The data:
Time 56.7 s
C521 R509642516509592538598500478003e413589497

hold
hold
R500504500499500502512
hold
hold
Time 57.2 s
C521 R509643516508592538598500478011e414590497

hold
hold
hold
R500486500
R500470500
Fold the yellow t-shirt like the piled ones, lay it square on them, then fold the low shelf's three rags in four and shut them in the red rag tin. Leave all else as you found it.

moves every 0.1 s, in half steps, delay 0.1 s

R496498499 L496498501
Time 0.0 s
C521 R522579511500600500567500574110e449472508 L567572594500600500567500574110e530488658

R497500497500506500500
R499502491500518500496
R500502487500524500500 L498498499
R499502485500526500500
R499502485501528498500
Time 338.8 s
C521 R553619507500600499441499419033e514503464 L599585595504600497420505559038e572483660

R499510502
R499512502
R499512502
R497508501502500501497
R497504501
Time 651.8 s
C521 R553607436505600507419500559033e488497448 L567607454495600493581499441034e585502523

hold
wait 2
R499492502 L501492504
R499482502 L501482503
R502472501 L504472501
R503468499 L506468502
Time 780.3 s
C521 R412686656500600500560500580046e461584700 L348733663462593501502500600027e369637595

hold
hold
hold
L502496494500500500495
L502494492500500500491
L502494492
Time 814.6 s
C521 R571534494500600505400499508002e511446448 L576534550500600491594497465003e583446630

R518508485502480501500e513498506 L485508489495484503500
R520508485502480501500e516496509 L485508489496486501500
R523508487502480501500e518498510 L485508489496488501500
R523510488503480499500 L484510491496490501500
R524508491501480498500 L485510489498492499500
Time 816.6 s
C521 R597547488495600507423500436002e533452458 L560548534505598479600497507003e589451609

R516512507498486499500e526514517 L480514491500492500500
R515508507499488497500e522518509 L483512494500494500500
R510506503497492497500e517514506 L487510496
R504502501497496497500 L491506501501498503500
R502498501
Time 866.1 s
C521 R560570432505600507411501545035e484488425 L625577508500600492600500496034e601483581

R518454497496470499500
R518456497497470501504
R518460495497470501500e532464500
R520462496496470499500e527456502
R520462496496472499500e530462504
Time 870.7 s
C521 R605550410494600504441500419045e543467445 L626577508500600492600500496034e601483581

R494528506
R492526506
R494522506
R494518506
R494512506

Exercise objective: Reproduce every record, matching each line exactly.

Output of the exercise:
Time 56.7 s
C521 R509642516509592538598500478003e413589497

hold
hold
R500504500499500502512
hold
hold
Time 57.2 s
C521 R509643516508592538598500478011e414590497

hold
hold
hold
R500486500
R500470500
Fold the yellow t-shirt like the piled ones, lay it square on them, then fold the low shelf's three rags in four and shut them in the red rag tin. Leave all else as you found it.

moves every 0.1 s, in half steps, delay 0.1 s

R496498499 L496498501
Time 0.0 s
C521 R522579511500600500567500574110e449472508 L567572594500600500567500574110e530488658

R497500497500506500500
R499502491500518500496
R500502487500524500500 L498498499
R499502485500526500500
R499502485501528498500
Time 338.8 s
C521 R553619507500600499441499419033e514503464 L599585595504600497420505559038e572483660

R499510502
R499512502
R499512502
R497508501502500501497
R497504501
Time 651.8 s
C521 R553607436505600507419500559033e488497448 L567607454495600493581499441034e585502523

hold
wait 2
R499492502 L501492504
R499482502 L501482503
R502472501 L504472501
R503468499 L506468502
Time 780.3 s
C521 R412686656500600500560500580046e461584700 L348733663462593501502500600027e369637595

hold
hold
hold
L502496494500500500495
L502494492500500500491
L502494492
Time 814.6 s
C521 R571534494500600505400499508002e511446448 L576534550500600491594497465003e583446630

R518508485502480501500e513498506 L485508489495484503500
R520508485502480501500e516496509 L485508489496486501500
R523508487502480501500e518498510 L485508489496488501500
R523510488503480499500 L484510491496490501500
R524508491501480498500 L485510489498492499500
Time 816.6 s
C521 R597547488495600507423500436002e533452458 L560548534505598479600497507003e589451609

R516512507498486499500e526514517 L480514491500492500500
R515508507499488497500e522518509 L483512494500494500500
R510506503497492497500e517514506 L487510496
R504502501497496497500 L491506501501498503500
R502498501
Time 866.1 s
C521 R560570432505600507411501545035e484488425 L625577508500600492600500496034e601483581

R518454497496470499500
R518456497497470501504
R518460495497470501500e532464500
R520462496496470499500e527456502
R520462496496472499500e530462504
Time 870.7 s
C521 R605550410494600504441500419045e543467445 L626577508500600492600500496034e601483581

R494528506
R492526506
R494522506
R494518506
R494512506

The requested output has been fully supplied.